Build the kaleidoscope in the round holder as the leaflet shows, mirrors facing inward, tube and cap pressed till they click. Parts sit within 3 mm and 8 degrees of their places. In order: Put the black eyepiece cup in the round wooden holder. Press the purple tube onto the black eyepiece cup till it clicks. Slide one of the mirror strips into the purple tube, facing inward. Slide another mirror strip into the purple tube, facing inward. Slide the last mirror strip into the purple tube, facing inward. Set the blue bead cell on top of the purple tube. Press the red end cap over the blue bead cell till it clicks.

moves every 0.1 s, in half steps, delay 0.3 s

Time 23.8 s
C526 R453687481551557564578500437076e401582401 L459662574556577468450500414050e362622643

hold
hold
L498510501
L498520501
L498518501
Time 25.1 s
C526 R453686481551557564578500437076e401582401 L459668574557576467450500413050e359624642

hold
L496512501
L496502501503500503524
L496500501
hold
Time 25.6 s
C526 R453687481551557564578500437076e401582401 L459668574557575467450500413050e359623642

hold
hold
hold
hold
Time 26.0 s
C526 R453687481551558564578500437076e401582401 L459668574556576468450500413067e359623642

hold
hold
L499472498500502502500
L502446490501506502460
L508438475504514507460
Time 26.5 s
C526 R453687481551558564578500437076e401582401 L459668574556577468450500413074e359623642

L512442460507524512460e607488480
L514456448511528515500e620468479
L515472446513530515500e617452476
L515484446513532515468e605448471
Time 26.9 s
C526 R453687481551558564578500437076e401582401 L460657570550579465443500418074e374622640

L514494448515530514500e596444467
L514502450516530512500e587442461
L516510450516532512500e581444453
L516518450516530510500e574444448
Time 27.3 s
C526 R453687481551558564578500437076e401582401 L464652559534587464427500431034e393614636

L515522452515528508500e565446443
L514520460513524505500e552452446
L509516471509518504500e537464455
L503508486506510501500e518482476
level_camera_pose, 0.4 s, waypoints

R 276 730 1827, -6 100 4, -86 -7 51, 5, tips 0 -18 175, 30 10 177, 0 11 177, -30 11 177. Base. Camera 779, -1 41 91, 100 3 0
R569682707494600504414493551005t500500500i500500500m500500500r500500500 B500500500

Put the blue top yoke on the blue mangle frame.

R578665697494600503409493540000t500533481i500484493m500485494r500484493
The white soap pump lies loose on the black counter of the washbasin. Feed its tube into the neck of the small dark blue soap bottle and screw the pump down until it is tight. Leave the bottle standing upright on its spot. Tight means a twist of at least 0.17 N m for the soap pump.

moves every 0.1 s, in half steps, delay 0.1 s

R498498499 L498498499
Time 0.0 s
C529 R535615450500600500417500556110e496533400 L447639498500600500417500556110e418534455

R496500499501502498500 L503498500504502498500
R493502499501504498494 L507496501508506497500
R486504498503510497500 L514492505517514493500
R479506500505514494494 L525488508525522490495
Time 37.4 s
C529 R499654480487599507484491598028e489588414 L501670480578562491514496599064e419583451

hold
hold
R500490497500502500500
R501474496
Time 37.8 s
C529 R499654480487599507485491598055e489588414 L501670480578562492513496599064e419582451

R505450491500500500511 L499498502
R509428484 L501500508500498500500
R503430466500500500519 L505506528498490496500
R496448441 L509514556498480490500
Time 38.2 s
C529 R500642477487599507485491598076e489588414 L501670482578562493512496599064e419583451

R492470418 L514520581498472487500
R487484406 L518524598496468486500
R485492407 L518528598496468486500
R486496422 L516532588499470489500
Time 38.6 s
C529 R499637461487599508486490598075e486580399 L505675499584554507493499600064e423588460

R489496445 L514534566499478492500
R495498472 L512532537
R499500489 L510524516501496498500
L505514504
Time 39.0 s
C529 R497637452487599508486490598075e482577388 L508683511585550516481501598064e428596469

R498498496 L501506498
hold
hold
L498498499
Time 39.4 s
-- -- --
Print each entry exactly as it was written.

Build the kaleidoscope in the round holder as the leaflet shows, mirrors facing inward, tube and cap pressed till they click. Parts sit within 3 mm and 8 degrees of their places. In order: Put the black eyepiece cup in the round wooden holder. Press the purple tube onto the black eyepiece cup till it clicks. Slide one of the mirror strips into the purple tube, facing inward. Slide another mirror strip into the purple tube, facing inward. Slide the last mirror strip into the purple tube, facing inward. Set the blue bead cell on top of the purple tube. Press the red end cap over the blue bead cell till it clicks.

moves every 0.1 s, in half steps, delay 0.3 s

Time 23.8 s
C526 R453687481551557564578500437076e401582401 L459662574556577468450500414050e362622643

hold
hold
L498510501
L498520501
L498518501
Time 25.1 s
C526 R453686481551557564578500437076e401582401 L459668574557576467450500413050e359624642

hold
L496512501
L496502501503500503524
L496500501
hold
Time 25.6 s
C526 R453687481551557564578500437076e401582401 L459668574557575467450500413050e359623642

hold
hold
hold
hold
Time 26.0 s
C526 R453687481551558564578500437076e401582401 L459668574556576468450500413067e359623642

hold
hold
L499472498500502502500
L502446490501506502460
L508438475504514507460
Time 26.5 s
C526 R453687481551558564578500437076e401582401 L459668574556577468450500413074e359623642

L512442460507524512460e607488480
L514456448511528515500e620468479
L515472446513530515500e617452476
L515484446513532515468e605448471
Time 26.9 s
C526 R453687481551558564578500437076e401582401 L460657570550579465443500418074e374622640

L514494448515530514500e596444467
L514502450516530512500e587442461
L516510450516532512500e581444453
L516518450516530510500e574444448
Time 27.3 s
C526 R453687481551558564578500437076e401582401 L464652559534587464427500431034e393614636

L515522452515528508500e565446443
L514520460513524505500e552452446
L509516471509518504500e537464455
L503508486506510501500e518482476
level_camera_pose, 0.4 s, waypoints

R 276 730 1827, -6 100 4, -86 -7 51, 5, tips 0 -18 175, 30 10 177, 0 11 177, -30 11 177. Base. Camera 779, -1 41 91, 100 3 0
R569682707494600504414493551005t500500500i500500500m500500500r500500500 B500500500

Put the blue top yoke on the blue mangle frame.

R578665697494600503409493540000t500533481i500484493m500485494r500484493
The white soap pump lies loose on the black counter of the washbasin. Feed its tube into the neck of the small dark blue soap bottle and screw the pump down until it is tight. Leave the bottle standing upright on its spot. Tight means a twist of at least 0.17 N m for the soap pump.

moves every 0.1 s, in half steps, delay 0.1 s

R498498499 L498498499
Time 0.0 s
C529 R535615450500600500417500556110e496533400 L447639498500600500417500556110e418534455

R496500499501502498500 L503498500504502498500
R493502499501504498494 L507496501508506497500
R486504498503510497500 L514492505517514493500
R479506500505514494494 L525488508525522490495
Time 37.4 s
C529 R499654480487599507484491598028e489588414 L501670480578562491514496599064e419583451

hold
hold
R500490497500502500500
R501474496
Time 37.8 s
C529 R499654480487599507485491598055e489588414 L501670480578562492513496599064e419582451

R505450491500500500511 L499498502
R509428484 L501500508500498500500
R503430466500500500519 L505506528498490496500
R496448441 L509514556498480490500
Time 38.2 s
C529 R500642477487599507485491598076e489588414 L501670482578562493512496599064e419583451

R492470418 L514520581498472487500
R487484406 L518524598496468486500
R485492407 L518528598496468486500
R486496422 L516532588499470489500
Time 38.6 s
C529 R499637461487599508486490598075e486580399 L505675499584554507493499600064e423588460

R489496445 L514534566499478492500
R495498472 L512532537
R499500489 L510524516501496498500
L505514504
Time 39.0 s
C529 R497637452487599508486490598075e482577388 L508683511585550516481501598064e428596469

R498498496 L501506498
hold
hold
L498498499
Time 39.4 s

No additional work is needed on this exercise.